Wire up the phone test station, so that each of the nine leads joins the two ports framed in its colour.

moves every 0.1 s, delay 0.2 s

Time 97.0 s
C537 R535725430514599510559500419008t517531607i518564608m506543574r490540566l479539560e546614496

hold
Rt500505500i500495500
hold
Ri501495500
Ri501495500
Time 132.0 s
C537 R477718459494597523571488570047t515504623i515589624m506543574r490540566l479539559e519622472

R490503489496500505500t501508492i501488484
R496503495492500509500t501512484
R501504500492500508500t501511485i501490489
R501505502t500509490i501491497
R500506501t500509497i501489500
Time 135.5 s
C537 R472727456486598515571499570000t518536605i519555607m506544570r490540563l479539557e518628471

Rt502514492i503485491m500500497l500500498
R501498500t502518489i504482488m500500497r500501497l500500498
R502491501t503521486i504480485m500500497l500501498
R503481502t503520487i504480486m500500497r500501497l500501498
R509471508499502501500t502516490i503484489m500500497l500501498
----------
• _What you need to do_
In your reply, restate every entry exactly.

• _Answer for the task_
Wire up the phone test station, so that each of the nine leads joins the two ports framed in its colour.

moves every 0.1 s, delay 0.2 s

Time 97.0 s
C537 R535725430514599510559500419008t517531607i518564608m506543574r490540566l479539560e546614496

hold
Rt500505500i500495500
hold
Ri501495500
Ri501495500
Time 132.0 s
C537 R477718459494597523571488570047t515504623i515589624m506543574r490540566l479539559e519622472

R490503489496500505500t501508492i501488484
R496503495492500509500t501512484
R501504500492500508500t501511485i501490489
R501505502t500509490i501491497
R500506501t500509497i501489500
Time 135.5 s
C537 R472727456486598515571499570000t518536605i519555607m506544570r490540563l479539557e518628471

Rt502514492i503485491m500500497l500500498
R501498500t502518489i504482488m500500497r500501497l500500498
R502491501t503521486i504480485m500500497l500501498
R503481502t503520487i504480486m500500497r500501497l500501498
R509471508499502501500t502516490i503484489m500500497l500501498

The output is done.